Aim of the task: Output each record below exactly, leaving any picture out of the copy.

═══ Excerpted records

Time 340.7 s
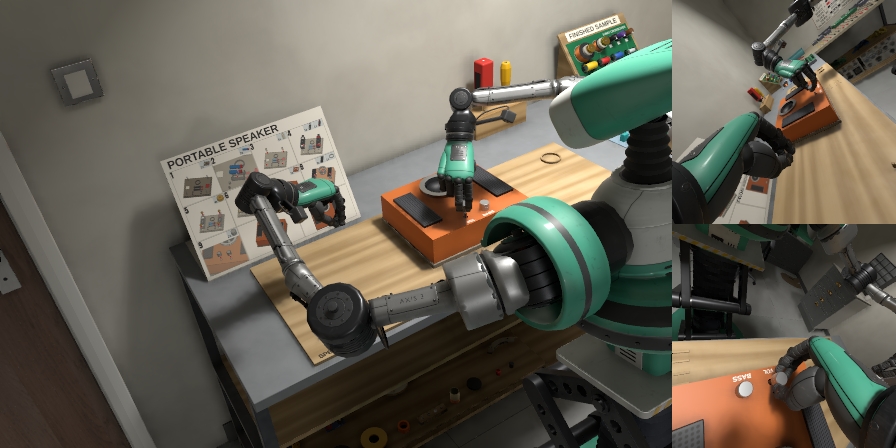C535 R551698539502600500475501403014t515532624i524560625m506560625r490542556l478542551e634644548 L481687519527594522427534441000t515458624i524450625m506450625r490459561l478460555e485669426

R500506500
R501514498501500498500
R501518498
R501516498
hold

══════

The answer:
Time 340.7 s
C535 R551698539502600500475501403014t515532624i524560625m506560625r490542556l478542551e634644548 L481687519527594522427534441000t515458624i524450625m506450625r490459561l478460555e485669426

R500506500
R501514498501500498500
R501518498
R501516498
hold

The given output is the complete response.